Key Accounting Policies #

  • The Company uses the historical cost convention for property, plant, and equipment, and the straight-line method for depreciation, consistent with Schedule II of the Companies Act, 2013.
  • Revenue recognition occurs when control of goods is transferred to the customer, net of rebates and discounts.
  • Inventories are valued at the lower of cost (weighted average) and net realizable value.
  • The company has not made any change to it’s key accounting policies during the financial year.

Internal Control Effectiveness #

  • The Company has an internal audit system commensurate with its size and nature of business.
  • The auditor’s report states that the Company maintained, in all material respects, an adequate internal financial controls system with reference to standalone financial statements, which were operating effectively as of March 31, 2024, based on internal control over financial reporting criteria.
  • Material weakness was disclosed regarding SAP’s audit trail feature, which does not capture ‘old value’ and ’new value’ of changes made.

Regulatory Compliance Status #

  • The Company is compliant with the provisions of Sections 185 and 186 of the Companies Act, 2013, regarding investments.
  • The Company is required to maintain cost records as per Section 148(1) of the Act, and the auditors have broadly reviewed them.
  • The Company is regular in depositing undisputed statutory dues.
  • The Company is compliant with the number of layers prescribed under the Companies Act, 2013.
  • The financial statements comply with the Accounting Standards specified under Section 133 of the Act.
  • The company has not made any transaction with companies struck off under the Companies Act.
  • There are disputed demands for excise duty, customs duty, sales tax, service tax, and Goods and Service tax, amounting to a contingent liability of ₹103 crores.
  • A show-cause notice was received, alleging erroneously claimed IGST refund of ₹82 crores, with a subsequent order confirming the demand along with interest and penalty. The Company obtained a stay order from the High Court.
  • The exact timing and outcome of these proceedings are currently indeterminable.
  • Transactions with related parties were in compliance with Sections 177 and 188 of the Companies Act, 2013.
  • Related party transactions and balances are disclosed in Note 31 (standalone) and Note 32 (consolidated) of the financial statements.
  • Key Management Personnel (KMP) remuneration is disclosed, along with transactions with subsidiaries, relatives of KMP, and other related entities.
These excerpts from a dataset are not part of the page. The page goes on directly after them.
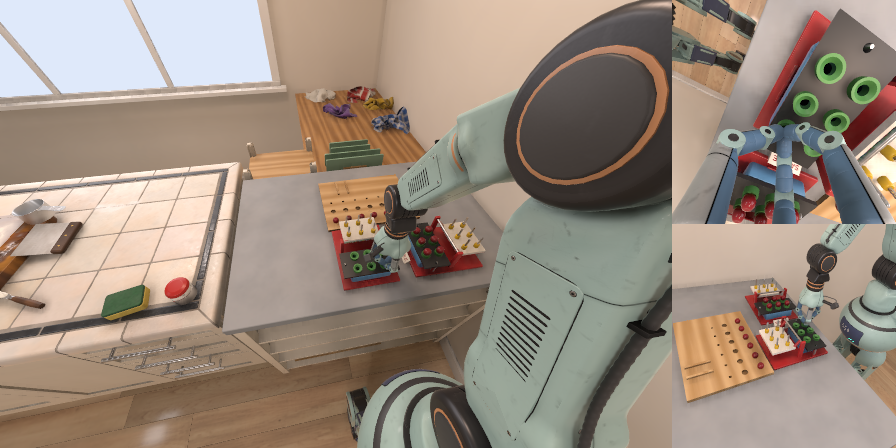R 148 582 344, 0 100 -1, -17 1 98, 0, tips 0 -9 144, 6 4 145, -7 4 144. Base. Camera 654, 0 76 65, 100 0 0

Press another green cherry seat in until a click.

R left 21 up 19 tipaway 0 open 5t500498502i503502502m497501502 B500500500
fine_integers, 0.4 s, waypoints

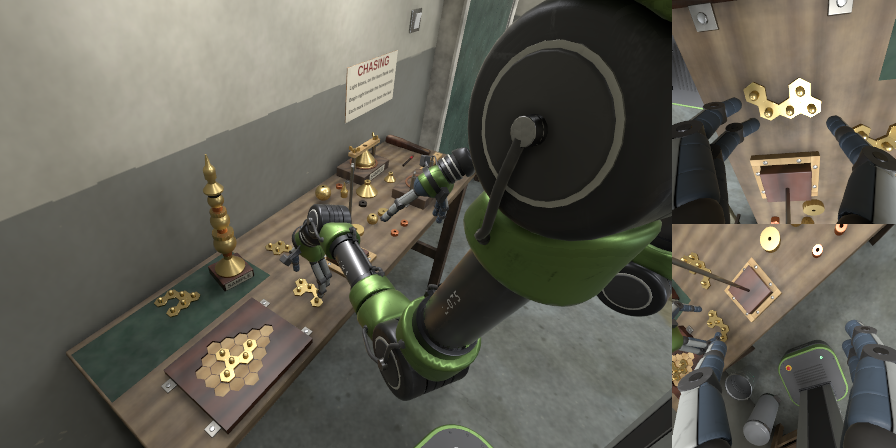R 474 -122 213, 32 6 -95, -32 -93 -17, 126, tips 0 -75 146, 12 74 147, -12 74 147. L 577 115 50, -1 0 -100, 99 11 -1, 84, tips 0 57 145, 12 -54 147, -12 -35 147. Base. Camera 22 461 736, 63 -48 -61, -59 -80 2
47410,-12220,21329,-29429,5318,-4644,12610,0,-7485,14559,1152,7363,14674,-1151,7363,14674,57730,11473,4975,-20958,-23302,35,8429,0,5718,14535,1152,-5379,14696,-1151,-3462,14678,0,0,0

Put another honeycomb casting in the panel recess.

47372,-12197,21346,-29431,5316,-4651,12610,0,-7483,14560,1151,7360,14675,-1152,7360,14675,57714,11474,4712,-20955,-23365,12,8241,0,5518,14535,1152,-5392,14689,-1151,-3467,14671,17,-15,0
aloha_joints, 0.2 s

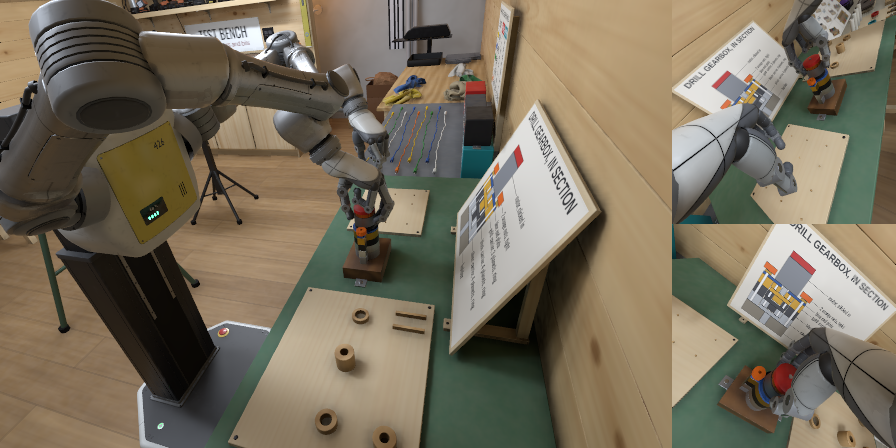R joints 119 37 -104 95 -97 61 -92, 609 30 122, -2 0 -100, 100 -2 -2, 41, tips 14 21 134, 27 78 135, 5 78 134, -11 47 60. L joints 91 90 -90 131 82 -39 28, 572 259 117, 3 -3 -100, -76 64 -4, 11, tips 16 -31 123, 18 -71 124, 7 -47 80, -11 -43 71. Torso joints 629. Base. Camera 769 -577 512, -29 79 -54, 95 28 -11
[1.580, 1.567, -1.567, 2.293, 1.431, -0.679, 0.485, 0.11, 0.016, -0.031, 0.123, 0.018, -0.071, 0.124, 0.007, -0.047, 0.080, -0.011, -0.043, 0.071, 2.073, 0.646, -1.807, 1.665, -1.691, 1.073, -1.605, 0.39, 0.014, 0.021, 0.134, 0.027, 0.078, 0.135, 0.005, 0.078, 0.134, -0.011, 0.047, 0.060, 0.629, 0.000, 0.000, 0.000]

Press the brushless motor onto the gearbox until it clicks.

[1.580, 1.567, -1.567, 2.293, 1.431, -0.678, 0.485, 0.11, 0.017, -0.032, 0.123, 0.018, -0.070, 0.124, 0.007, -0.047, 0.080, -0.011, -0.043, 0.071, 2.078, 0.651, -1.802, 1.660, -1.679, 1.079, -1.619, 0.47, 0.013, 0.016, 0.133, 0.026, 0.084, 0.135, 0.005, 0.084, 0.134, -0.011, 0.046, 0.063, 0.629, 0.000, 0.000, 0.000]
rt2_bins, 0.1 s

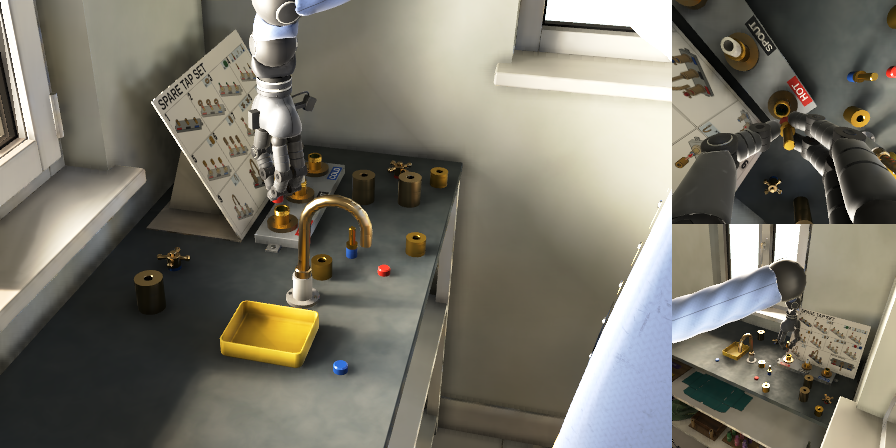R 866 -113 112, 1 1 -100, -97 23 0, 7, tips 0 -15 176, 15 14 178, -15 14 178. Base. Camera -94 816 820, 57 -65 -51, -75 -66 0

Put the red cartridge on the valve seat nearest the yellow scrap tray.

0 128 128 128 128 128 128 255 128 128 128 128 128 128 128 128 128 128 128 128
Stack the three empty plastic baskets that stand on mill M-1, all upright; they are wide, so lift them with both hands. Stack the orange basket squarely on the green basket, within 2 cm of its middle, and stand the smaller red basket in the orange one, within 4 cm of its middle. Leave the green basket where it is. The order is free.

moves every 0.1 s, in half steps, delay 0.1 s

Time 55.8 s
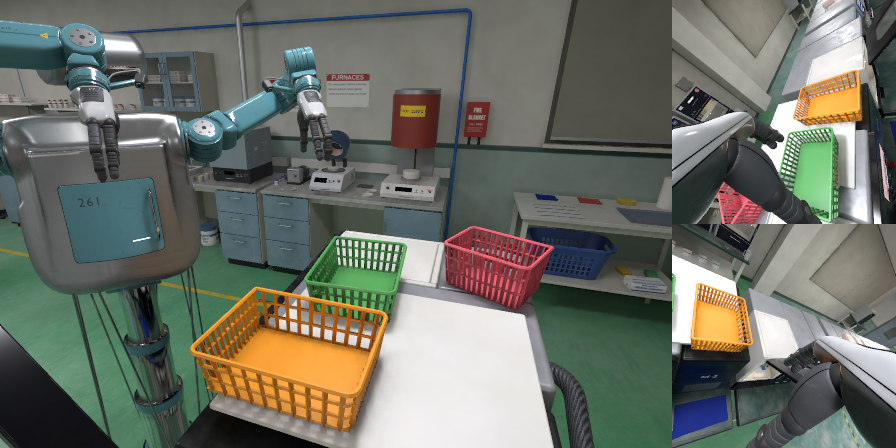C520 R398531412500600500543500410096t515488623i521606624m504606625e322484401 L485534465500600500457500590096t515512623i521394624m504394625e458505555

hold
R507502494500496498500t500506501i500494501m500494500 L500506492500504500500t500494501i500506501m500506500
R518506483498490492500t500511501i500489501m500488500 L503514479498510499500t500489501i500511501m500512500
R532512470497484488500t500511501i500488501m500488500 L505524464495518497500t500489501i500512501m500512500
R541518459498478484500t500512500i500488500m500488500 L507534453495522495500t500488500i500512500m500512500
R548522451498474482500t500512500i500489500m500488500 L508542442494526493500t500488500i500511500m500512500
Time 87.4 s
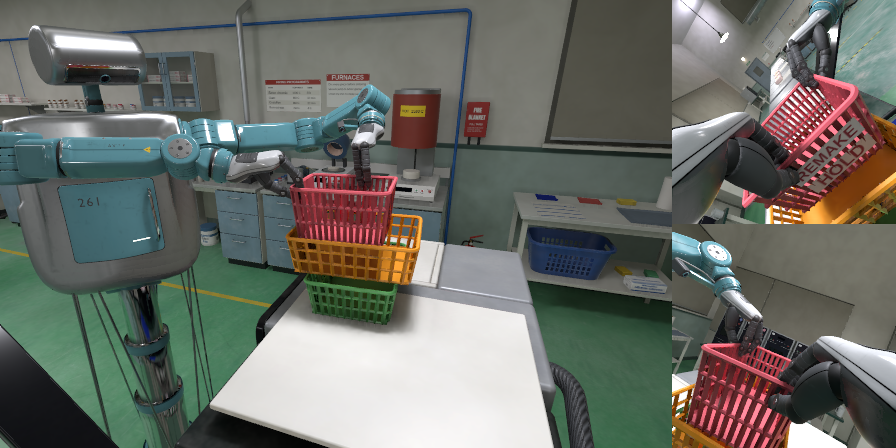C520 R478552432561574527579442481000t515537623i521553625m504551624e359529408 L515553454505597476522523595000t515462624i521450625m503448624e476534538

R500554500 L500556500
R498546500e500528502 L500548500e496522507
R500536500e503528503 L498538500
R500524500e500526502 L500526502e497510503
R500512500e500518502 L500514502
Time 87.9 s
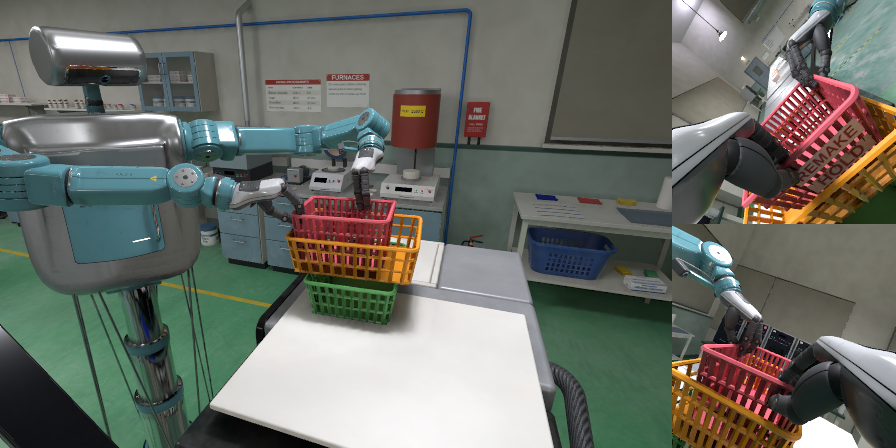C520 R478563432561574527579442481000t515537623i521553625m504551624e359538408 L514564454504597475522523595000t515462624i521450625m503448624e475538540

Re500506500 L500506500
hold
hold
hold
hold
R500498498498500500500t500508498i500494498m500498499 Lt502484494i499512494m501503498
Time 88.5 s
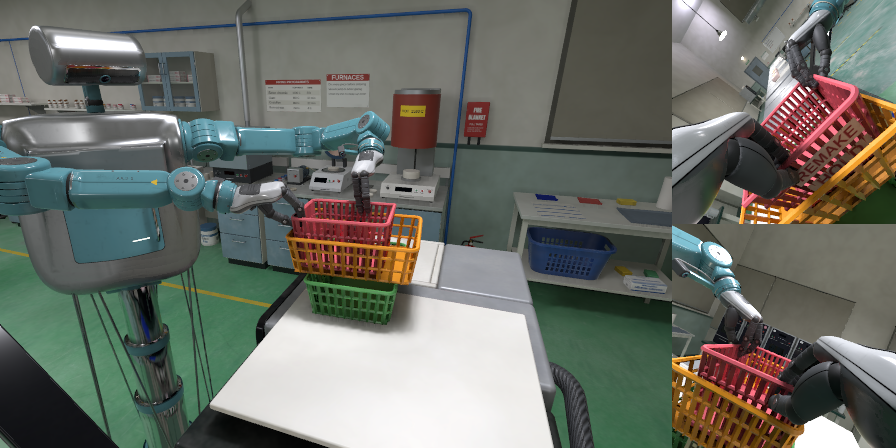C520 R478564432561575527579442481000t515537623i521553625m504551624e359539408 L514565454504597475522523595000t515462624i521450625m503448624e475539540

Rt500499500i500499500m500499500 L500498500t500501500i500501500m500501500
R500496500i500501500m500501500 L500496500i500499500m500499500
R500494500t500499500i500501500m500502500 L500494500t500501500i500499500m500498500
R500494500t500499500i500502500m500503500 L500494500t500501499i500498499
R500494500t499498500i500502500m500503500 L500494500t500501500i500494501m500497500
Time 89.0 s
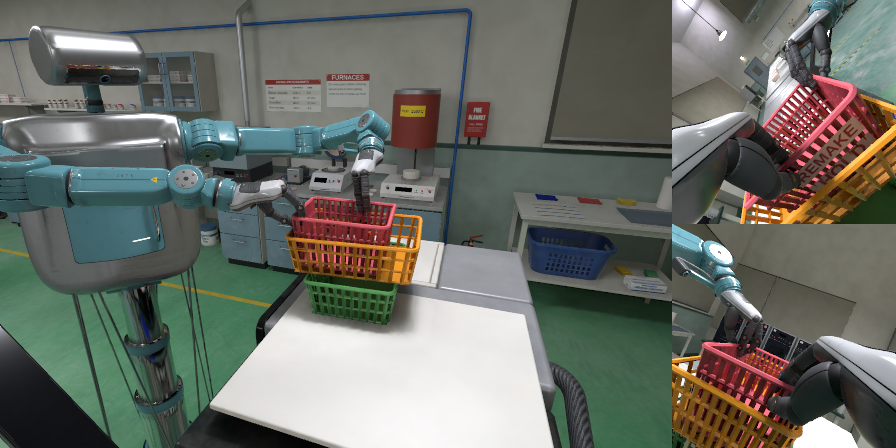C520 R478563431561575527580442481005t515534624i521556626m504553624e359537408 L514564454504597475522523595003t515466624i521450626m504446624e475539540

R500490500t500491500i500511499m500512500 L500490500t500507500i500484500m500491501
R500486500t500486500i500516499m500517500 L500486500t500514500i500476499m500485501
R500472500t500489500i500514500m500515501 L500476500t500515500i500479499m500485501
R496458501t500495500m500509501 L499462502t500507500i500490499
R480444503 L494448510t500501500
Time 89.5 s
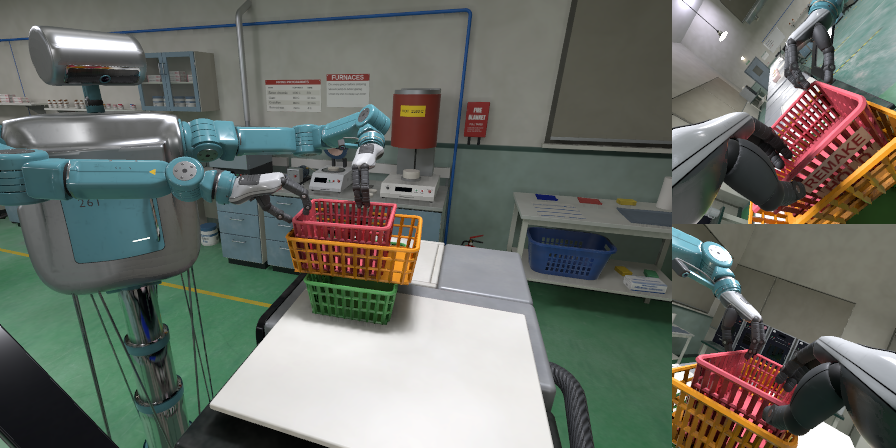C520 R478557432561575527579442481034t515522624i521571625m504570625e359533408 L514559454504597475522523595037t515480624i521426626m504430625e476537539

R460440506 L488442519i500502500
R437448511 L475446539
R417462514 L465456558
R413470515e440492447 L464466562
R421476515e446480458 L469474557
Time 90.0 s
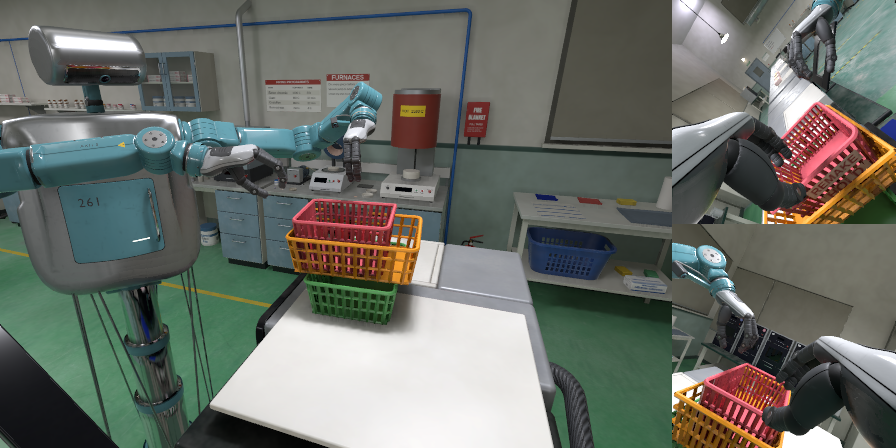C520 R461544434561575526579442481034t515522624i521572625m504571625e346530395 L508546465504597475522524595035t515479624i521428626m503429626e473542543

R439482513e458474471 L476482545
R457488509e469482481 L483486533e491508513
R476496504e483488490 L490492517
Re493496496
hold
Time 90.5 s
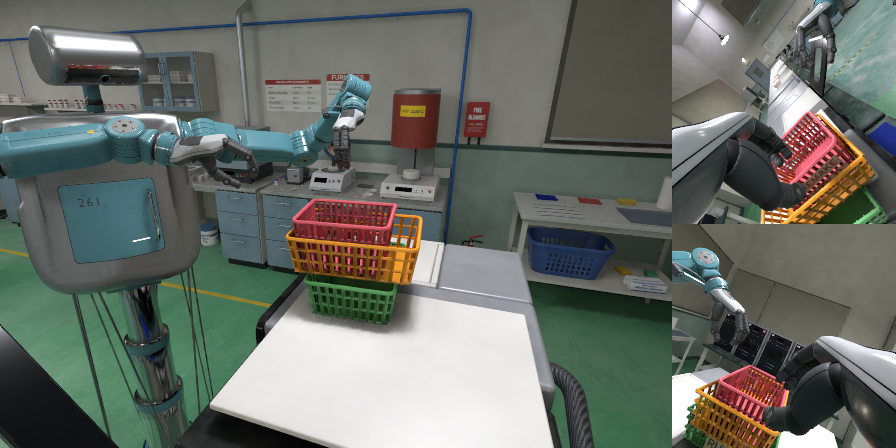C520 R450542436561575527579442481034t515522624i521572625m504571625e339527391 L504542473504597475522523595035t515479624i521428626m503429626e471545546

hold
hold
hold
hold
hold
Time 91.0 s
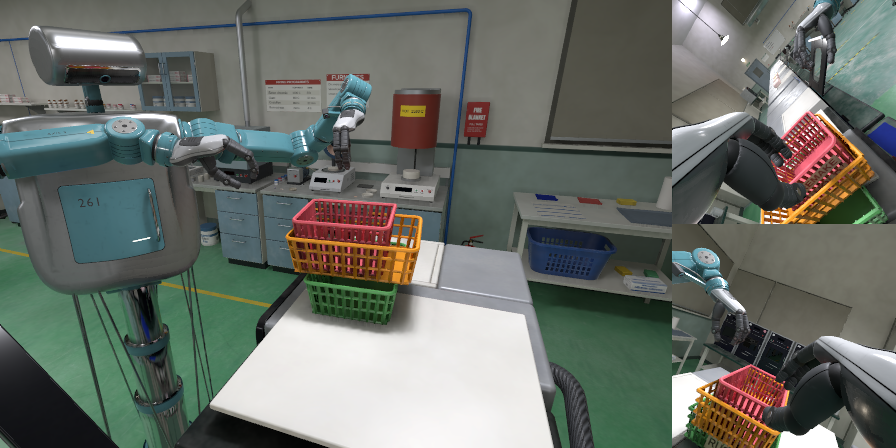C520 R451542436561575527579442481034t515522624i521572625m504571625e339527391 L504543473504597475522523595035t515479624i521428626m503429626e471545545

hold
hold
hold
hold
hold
Accounting Quality Analysis #

  • The use of consistent accounting policies (historical cost, straight-line depreciation) is seen.
  • The valuation of inventories use accepted methodology.
  • A conservative approach is being taken for potential liabilities.

Regulatory Risk Assessment #

  • Moderate regulatory risk is present, with a noted weakness in the audit trails.
  • Ongoing legal disputes regarding tax matters represent a potential financial risk, although stays have been obtained.
  • Adherence to statutory dues payments, related party transaction regulations, and cost record maintenance indicates good compliance.
  • The Company has not traded or invested in crypto currency or virtual currency.